Sonowal flags 1,668 MT ODC cargo move to Barauni via NW-1
Synopsis
Key Takeaways
Union Minister of Ports, Shipping and Waterways Sarbananda Sonowal on Thursday, 16 July 2026 highlighted the successful movement of 1,668 metric tonnes of Over Dimensional Cargo from Diamond Harbour, Kolkata to Simaria Ghat in Begusarai, Bihar via National Waterway-1, bound for the Barauni refinery operated by Indian Oil Corporation.
Context
Sonowal described the consignment as a marker of 'growing industrial confidence in our waterways as a sustainable and efficient mode of transport.' The cargo traversed the Ganga — India's longest and most commercially significant inland waterway — covering a route that connects the eastern port belt to Bihar's industrial heartland without touching road or rail networks. The Barauni refinery, a major petroleum processing facility in Begusarai district, is among the largest industrial consumers of bulk freight in the region.
Policy Backdrop
National Waterway-1, spanning 1,620 km along the Ganga-Bhagirathi-Hooghly system, was notified as India's first national waterway in 1986 and received a significant policy push under the National Waterways Act 2016, which expanded the country's waterway network to 111 waterways.
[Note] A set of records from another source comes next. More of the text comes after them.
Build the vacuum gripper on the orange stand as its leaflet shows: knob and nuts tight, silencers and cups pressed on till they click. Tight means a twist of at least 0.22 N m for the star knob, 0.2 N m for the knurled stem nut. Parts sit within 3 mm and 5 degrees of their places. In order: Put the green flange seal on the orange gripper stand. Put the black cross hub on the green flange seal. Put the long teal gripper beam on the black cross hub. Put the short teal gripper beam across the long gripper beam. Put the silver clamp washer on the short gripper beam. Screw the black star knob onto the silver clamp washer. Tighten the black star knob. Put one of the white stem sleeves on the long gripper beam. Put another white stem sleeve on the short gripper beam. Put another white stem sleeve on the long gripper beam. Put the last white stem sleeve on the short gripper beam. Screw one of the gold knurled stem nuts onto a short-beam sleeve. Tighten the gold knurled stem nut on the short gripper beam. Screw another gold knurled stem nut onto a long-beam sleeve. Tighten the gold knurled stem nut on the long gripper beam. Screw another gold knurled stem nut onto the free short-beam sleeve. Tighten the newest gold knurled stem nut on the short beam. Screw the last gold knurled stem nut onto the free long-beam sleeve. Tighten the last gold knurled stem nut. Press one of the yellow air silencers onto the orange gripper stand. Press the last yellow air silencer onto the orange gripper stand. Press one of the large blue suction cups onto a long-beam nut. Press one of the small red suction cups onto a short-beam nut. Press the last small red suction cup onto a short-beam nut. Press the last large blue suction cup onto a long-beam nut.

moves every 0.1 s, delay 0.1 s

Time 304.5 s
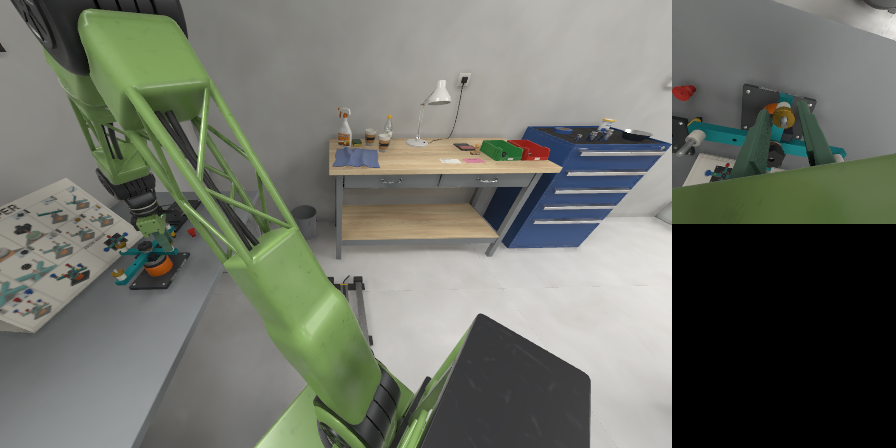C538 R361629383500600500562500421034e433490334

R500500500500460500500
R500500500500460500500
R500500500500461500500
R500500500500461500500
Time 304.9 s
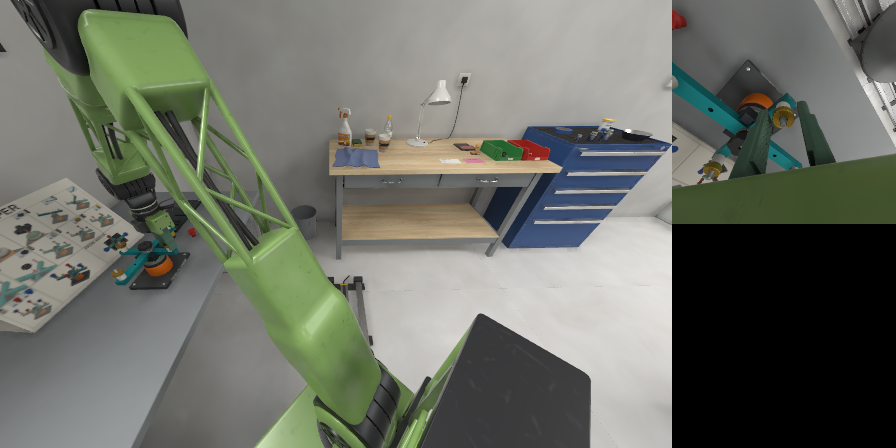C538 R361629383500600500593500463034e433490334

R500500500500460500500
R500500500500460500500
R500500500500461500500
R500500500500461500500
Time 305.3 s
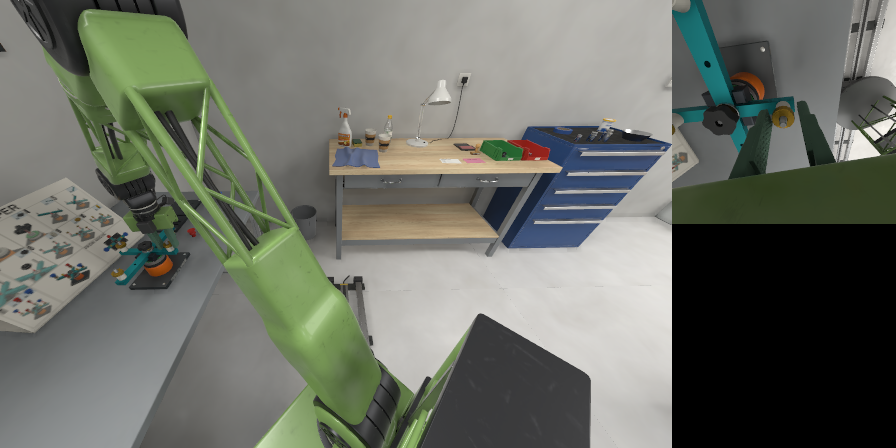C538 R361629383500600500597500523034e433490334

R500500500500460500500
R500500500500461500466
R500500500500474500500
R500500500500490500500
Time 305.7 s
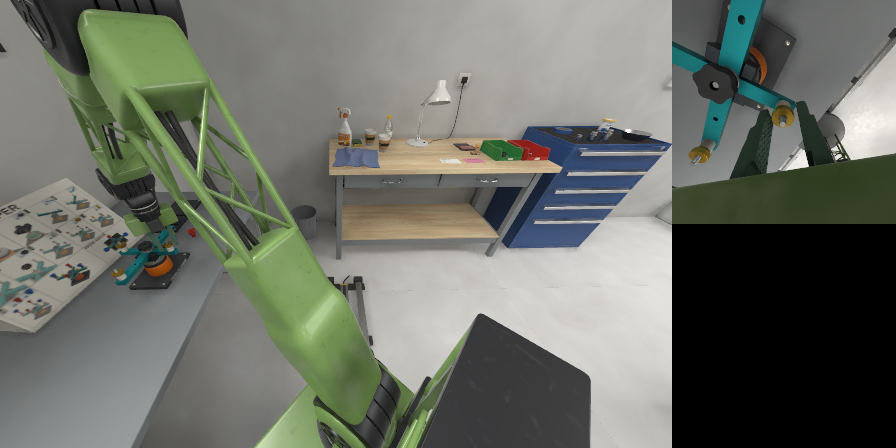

The Jal Marg Vikas Project, launched in 2016, funded multimodal terminals, fairway development and navigation aids along NW-1 to enable exactly this kind of heavy industrial cargo movement.
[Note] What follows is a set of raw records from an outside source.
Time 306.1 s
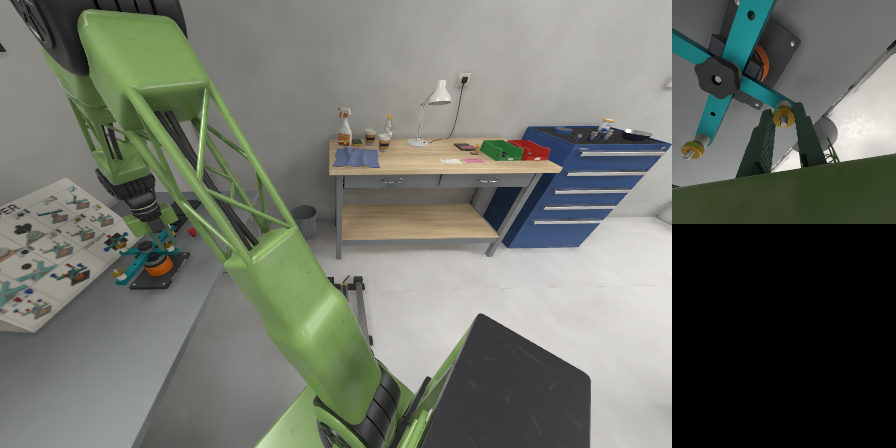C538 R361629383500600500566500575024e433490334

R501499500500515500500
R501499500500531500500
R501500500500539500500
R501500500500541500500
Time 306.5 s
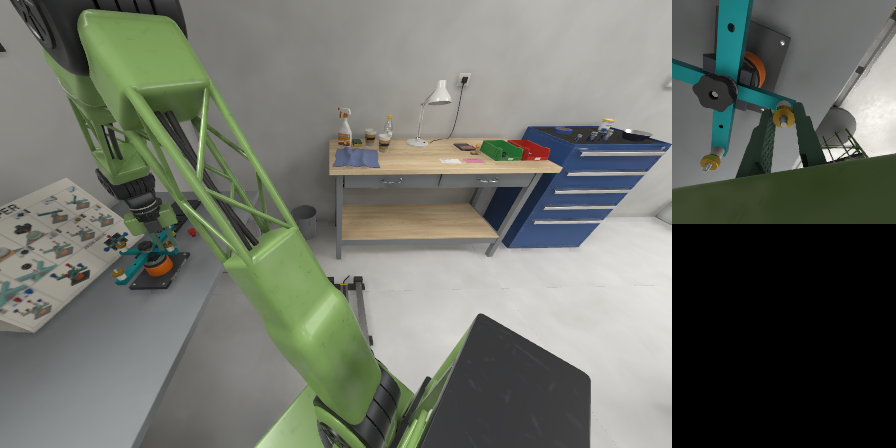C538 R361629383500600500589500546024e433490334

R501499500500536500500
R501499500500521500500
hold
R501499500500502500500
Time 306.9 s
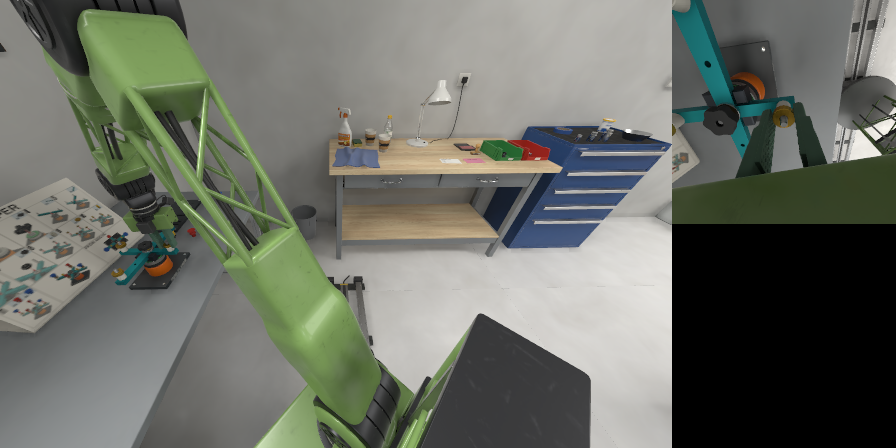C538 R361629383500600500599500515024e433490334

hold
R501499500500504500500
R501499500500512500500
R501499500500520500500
The PM Gati Shakti National Master Plan of 2021 formally integrated inland water transport into national multimodal logistics planning, while the National Logistics Policy 2022 set explicit targets to raise the inland water transport modal share and cut freight costs — currently estimated at over 13 percent of GDP. Sonowal credited the movement to the 'vision of Hon'ble PM Shri Narendra Modi ji,' framing it within the government's broader Atmanirbhar Bharat and eastern India connectivity agenda. The Inland Waterways Authority of India (IWAI), tagged in the post, is the nodal agency executing these projects on the ground.
Stakeholders and Impact
The direct beneficiary of this shipment is the Barauni refinery, which receives heavy equipment and industrial cargo that is difficult and expensive to transport over road or rail given its size and weight. Bihar's industrial units more broadly stand to gain from a reliable, lower-cost freight corridor as successive phases of dredging and terminal construction on the Ganga have enabled larger barges and over-dimensional loads. IWT logistics operators and multimodal freight firms are among the commercial stakeholders watching whether this consignment signals a repeatable, scalable route rather than a one-off movement.
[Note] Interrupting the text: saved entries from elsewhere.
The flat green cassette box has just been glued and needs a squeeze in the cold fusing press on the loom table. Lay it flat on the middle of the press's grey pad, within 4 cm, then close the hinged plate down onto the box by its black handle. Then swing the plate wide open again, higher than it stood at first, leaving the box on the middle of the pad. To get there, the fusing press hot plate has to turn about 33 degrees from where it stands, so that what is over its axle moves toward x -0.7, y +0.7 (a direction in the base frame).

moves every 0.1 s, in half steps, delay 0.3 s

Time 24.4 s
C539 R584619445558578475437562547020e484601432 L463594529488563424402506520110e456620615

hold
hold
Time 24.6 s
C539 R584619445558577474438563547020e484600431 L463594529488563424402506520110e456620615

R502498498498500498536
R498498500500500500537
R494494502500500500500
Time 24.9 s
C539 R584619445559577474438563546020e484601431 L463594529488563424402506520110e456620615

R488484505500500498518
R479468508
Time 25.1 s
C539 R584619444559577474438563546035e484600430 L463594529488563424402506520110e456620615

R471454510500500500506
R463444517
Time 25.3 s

Sonowal stated the milestone 'strengthens our resolve to build a future-ready, multimodal logistics ecosystem that enhances EoDB, lowers logistics costs and drives inclusive growth across the nation' — language that positions the waterway as a structural reform tool rather than a supplementary freight option.
What's Next
Attention will now turn to the commissioning of additional multimodal terminals at Kalughat and Sahibganj, which would extend the functional range of NW-1 for industrial cargo. Updated IWT budget proposals and vessel fleet modernisation plans are also expected to be tabled in the next parliamentary session. If the Barauni movement is regularised, it could serve as a template for routing similar ODC consignments to other industrial destinations along the Ganga corridor, reinforcing the government's target of shifting freight away from congested road and rail networks.